Prostate Cancer: Don’t Eat That

Each day we wake to new evidence of foods that cause prostate cancer. Men have long been cautioned to focus on healthy eating and exercise, making it even more confusing that regulars on the food pyramid are now under fire for contributing to the development of prostate cancer. Dr. David Samadi, Vice Chairman, Department of Urology, and Chief of Robotics and Minimally Invasive Surgery at The Mount Sinai Medical Center, wants to help men qualify the role of specific foods in prostate cancer and fill in the blanks in the rest of prostate cancer story – annual PSA screening and early prostate cancer treatment.

Prostate Cancer Prevention – meat, eggs and other “bad guys”

Recent studies take aim at many foods that are already staples in a man’s diet. One shows consumption of red meat five times per week can more than double your risk of prostate cancer. Another says don’t eat more than two eggs per week or you’re 81% more likely to develop metastatic, or deadly, prostate cancer. Even milk is under scrutiny, as one report suggests African American men who have a calcium-rich diet may be at increased risk. “At first glance, these numbers are staggering. We’ve always been taught these foods are good for us. Stay away from junk food and eat the basics; we learn that as kids in school,” says Dr. Samadi.

For as much research as there is about what not to eat, there is also evidence that increasing our intake of foods such as tomato products, fish, green tea and cruciferous vegetables such as broccoli and cabbage can lower a man’s risk of prostate cancer. Rather than be consumed by what we consume, Dr. Samadi wants men to take a broader approach to eating and preventing prostate cancer. “Moderation is always key,” explains Dr. Samadi, “don’t be frightened by each new report. Just focus on including a wide range of fruits, vegetables, grains and proteins. And stay active.”

Prostate Cancer Detection – PSA testing still strong

While the PSA test isn’t always seen as the be-all/end-all in prostate cancer detection, Dr. Samadi knows it is currently our best line of defense against the disease. “Annual PSA tests create a roadmap of what’s going on with your prostate,” explains Dr. Samadi, “the numbers we gather each year help us create a PSA velocity which measures any increase from year to year. These numbers are very valuable.”

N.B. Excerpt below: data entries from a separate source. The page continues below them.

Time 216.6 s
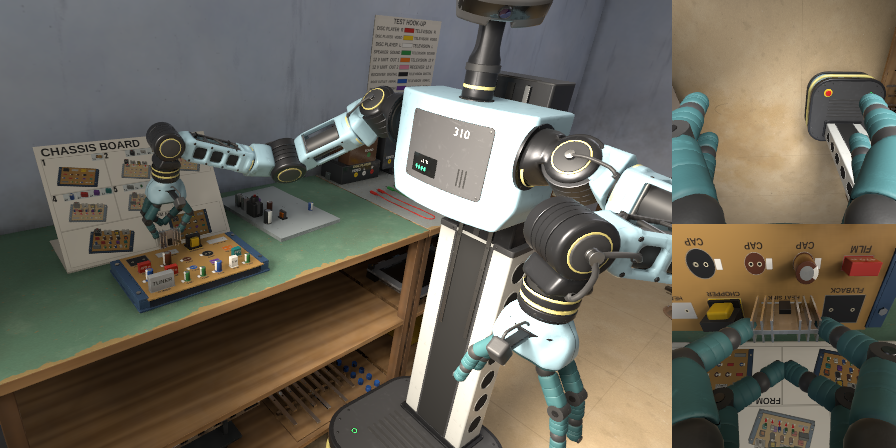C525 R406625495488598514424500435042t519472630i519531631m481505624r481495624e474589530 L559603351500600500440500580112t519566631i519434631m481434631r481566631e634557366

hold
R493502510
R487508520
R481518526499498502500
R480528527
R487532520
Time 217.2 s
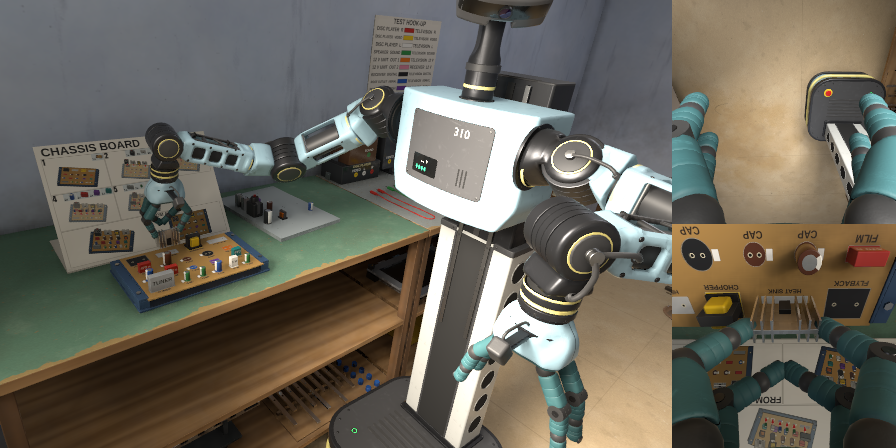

Some experts believe that prostate cancer is a near certainty for all men; that by age forty 40% of men will have prostate cancer and by age sixty 70% will have developed the disease. Some may only have a latent, benign form of the disease, while others will develop more serious, advanced prostate cancer. “As men age, their prostate gland grows and their PSA levels change, but without regular PSAs the degree of change cannot be seen,” says Dr. Samadi.

Prostate Cancer Treatment – Robotic surgery sure fit

“ Once prostate cancer is detected it cannot be ignored,” says Dr. Samadi. While some opt for a watch-and-wait routine and others choose radiation, he encourages patients to explore robotic prostatectomy surgery. The enhanced support of robotics allows Dr. Samadi to remove a cancerous prostate with as little disruption to delicate nerves as possible. The benefits of robotic surgery include faster recovery and decreased impact on sexual function and urinary continence.

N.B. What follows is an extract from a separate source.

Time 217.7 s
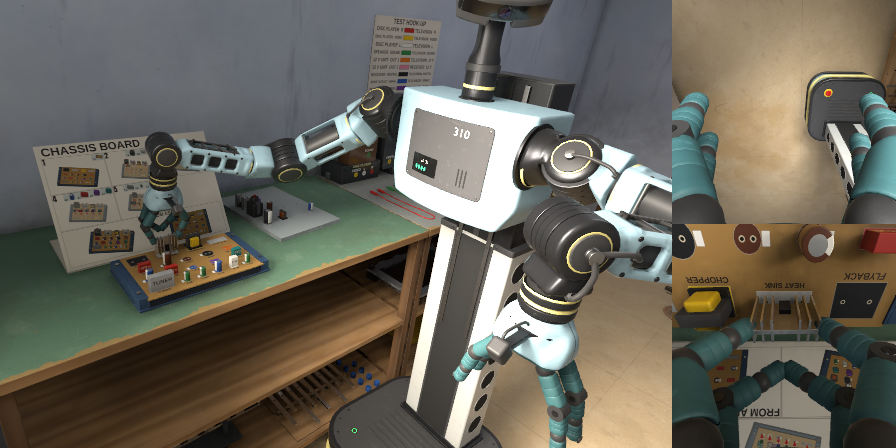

But the win with prostate cancer surgery extends far beyond recovery time, explains Dr. Samadi. “The reality is that prior to surgery our knowledge of a man’s prostate cancer is partial. There are limitations in our ability to accurately stage the disease. Unfortunately, we often find it to be more advanced when we see it firsthand.” For this reason, Dr. Samadi believes the best way to put prostate cancer behind you is to eliminate it through robotic surgery.

“I will always support prostate cancer research,” stresses Dr. Samadi, “however, the message to men needs to be more comprehensive. Healthy lifestyle, early detection, early treatment – that’s how we win the prostate cancer battle,” concludes Dr. Samadi.